Buscando Al Zorro (Looking For Zorro) tells the story of Pablo, who raises his nine-year-old son, Rafael, without the support of his absent wife. Pablo and Rafael must go on a long journey through high mountains searching for Zorro, their last hope of making a living.

In Sprinter, a Jamaican teen, burdened by an unstable father and an unruly older brother, hopes a meteoric rise in track and field can reunite him with his mother, who has lived illegally in the US for over a decade.

Sharon Lewis’s enthralling film Brown Girl Be, based on a prequel to Nalo Hopkinson’s novel, imagines the post-apocalyptic Toronto where Ti-Jeanne, a young reluctant priestess, must resurrect ancient Caribbean spirits to save her people and survive the possession ritual that killed her mother.

Also in the TTFF 2018 line-up is Johnny 100 Pesos, a film featuring Johnny, who is released from jail after serving 20 years and one day for a heist and double murder.

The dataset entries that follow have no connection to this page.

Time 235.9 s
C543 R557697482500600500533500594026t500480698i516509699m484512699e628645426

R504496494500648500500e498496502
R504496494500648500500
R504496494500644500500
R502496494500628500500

Despite trying to turn over a new leaf he ends up participating in a kidnapping plot to recover a large ransom.

The Panorama programme also features a beloved Indian classic. Director Satyajit Ray’s first film, Pather Panchali, follows impoverished priest Harihar Ray, who dreams of a better life for himself and his family and leaves his rural Bengal village in search of work. Alone, his wife looks after her rebellious daughter, Durga, and her young son, Apu, as well as Harihar's elderly aunt Indir. The children enjoy the small pleasures of their difficult life, while their parents suffer the daily indignities heaped upon them.